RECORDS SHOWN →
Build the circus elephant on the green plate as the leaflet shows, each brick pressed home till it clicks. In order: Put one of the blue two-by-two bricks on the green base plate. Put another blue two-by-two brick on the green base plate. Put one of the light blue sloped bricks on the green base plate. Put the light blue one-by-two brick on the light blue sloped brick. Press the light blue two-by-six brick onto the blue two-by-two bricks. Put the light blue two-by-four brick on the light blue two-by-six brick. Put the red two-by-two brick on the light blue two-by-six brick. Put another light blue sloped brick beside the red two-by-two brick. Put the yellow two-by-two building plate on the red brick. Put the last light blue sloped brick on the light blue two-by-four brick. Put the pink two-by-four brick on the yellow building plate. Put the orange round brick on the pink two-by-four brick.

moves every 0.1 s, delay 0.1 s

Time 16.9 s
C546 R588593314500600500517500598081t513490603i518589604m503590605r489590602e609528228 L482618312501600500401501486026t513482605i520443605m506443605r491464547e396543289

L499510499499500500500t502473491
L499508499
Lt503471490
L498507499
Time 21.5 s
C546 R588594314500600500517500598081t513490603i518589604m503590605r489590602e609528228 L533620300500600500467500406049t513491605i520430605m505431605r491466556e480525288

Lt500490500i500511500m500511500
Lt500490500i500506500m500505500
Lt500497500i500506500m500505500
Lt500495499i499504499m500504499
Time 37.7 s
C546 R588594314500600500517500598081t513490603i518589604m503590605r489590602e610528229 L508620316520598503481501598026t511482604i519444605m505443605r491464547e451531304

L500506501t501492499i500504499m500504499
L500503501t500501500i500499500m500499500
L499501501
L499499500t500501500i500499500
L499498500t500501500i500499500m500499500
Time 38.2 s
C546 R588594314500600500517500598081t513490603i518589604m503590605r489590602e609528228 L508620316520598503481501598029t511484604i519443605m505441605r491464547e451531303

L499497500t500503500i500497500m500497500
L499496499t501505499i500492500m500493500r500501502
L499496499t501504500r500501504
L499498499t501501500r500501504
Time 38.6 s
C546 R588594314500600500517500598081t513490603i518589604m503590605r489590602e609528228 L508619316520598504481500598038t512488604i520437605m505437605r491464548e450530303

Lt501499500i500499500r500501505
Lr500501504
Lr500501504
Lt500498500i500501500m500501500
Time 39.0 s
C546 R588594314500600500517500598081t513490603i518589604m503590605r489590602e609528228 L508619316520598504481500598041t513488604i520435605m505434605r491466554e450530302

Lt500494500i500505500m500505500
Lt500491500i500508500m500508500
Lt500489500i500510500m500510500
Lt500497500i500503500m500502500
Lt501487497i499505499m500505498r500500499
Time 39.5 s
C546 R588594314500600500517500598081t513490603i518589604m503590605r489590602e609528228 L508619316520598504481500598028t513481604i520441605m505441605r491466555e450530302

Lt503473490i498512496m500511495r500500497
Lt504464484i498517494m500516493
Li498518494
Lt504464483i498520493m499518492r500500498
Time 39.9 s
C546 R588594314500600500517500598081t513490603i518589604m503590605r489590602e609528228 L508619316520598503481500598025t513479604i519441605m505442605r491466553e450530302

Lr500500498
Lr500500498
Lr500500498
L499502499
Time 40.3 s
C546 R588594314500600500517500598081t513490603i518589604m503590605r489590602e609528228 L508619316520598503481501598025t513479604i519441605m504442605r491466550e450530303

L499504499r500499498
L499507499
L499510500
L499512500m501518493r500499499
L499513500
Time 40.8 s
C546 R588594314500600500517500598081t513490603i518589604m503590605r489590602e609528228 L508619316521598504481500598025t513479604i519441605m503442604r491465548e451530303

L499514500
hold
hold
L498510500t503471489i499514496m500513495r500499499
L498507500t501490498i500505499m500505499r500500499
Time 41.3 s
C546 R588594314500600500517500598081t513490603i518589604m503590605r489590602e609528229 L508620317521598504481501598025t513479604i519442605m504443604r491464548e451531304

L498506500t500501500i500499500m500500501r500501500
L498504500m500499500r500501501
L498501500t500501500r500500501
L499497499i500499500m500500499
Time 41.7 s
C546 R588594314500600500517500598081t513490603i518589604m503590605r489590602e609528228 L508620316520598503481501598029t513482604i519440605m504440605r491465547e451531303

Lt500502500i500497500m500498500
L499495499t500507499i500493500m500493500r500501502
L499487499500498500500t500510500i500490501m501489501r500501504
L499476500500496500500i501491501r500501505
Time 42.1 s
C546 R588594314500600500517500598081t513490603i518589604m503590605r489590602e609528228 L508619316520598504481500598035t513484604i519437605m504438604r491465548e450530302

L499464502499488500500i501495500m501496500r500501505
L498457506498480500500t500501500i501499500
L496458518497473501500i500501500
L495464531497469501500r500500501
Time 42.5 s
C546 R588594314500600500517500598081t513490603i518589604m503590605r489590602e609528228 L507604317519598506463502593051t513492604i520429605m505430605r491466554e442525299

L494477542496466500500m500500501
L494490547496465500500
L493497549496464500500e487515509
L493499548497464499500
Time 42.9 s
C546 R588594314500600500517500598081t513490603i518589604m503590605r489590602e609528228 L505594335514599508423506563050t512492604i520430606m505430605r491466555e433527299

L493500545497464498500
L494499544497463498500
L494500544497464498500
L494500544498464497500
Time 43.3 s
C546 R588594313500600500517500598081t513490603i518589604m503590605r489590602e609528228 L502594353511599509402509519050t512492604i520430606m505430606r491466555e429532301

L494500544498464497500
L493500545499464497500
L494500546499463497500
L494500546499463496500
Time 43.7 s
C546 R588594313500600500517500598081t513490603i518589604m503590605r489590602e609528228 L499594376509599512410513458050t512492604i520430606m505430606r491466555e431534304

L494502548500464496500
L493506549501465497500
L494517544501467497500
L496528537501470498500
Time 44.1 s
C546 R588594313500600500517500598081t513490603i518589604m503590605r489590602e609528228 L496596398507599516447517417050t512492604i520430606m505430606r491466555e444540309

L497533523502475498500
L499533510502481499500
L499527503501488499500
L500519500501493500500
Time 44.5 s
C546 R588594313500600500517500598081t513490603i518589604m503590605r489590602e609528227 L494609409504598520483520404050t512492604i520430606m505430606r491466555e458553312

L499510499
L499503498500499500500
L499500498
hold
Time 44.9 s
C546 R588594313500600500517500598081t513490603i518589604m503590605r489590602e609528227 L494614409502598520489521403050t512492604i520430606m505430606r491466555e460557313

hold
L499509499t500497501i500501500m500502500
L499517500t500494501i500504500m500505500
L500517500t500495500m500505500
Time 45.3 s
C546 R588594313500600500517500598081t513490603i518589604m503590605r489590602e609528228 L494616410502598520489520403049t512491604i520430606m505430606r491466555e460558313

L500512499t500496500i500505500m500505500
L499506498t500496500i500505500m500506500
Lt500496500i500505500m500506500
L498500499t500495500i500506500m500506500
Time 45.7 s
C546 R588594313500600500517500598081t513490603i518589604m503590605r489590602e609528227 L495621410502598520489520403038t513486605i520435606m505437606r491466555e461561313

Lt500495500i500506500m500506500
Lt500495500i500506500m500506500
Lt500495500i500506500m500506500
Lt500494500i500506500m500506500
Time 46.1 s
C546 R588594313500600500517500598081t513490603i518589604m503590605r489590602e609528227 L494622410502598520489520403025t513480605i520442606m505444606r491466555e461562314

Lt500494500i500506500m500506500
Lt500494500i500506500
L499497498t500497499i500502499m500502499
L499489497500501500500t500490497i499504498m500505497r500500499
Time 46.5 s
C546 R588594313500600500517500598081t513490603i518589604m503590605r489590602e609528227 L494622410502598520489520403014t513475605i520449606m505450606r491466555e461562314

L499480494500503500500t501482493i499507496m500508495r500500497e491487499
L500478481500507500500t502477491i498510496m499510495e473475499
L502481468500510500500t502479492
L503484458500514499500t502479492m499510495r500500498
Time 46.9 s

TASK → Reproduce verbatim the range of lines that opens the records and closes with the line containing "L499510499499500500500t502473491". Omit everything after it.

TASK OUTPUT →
Build the circus elephant on the green plate as the leaflet shows, each brick pressed home till it clicks. In order: Put one of the blue two-by-two bricks on the green base plate. Put another blue two-by-two brick on the green base plate. Put one of the light blue sloped bricks on the green base plate. Put the light blue one-by-two brick on the light blue sloped brick. Press the light blue two-by-six brick onto the blue two-by-two bricks. Put the light blue two-by-four brick on the light blue two-by-six brick. Put the red two-by-two brick on the light blue two-by-six brick. Put another light blue sloped brick beside the red two-by-two brick. Put the yellow two-by-two building plate on the red brick. Put the last light blue sloped brick on the light blue two-by-four brick. Put the pink two-by-four brick on the yellow building plate. Put the orange round brick on the pink two-by-four brick.

moves every 0.1 s, delay 0.1 s

Time 16.9 s
C546 R588593314500600500517500598081t513490603i518589604m503590605r489590602e609528228 L482618312501600500401501486026t513482605i520443605m506443605r491464547e396543289

L499510499499500500500t502473491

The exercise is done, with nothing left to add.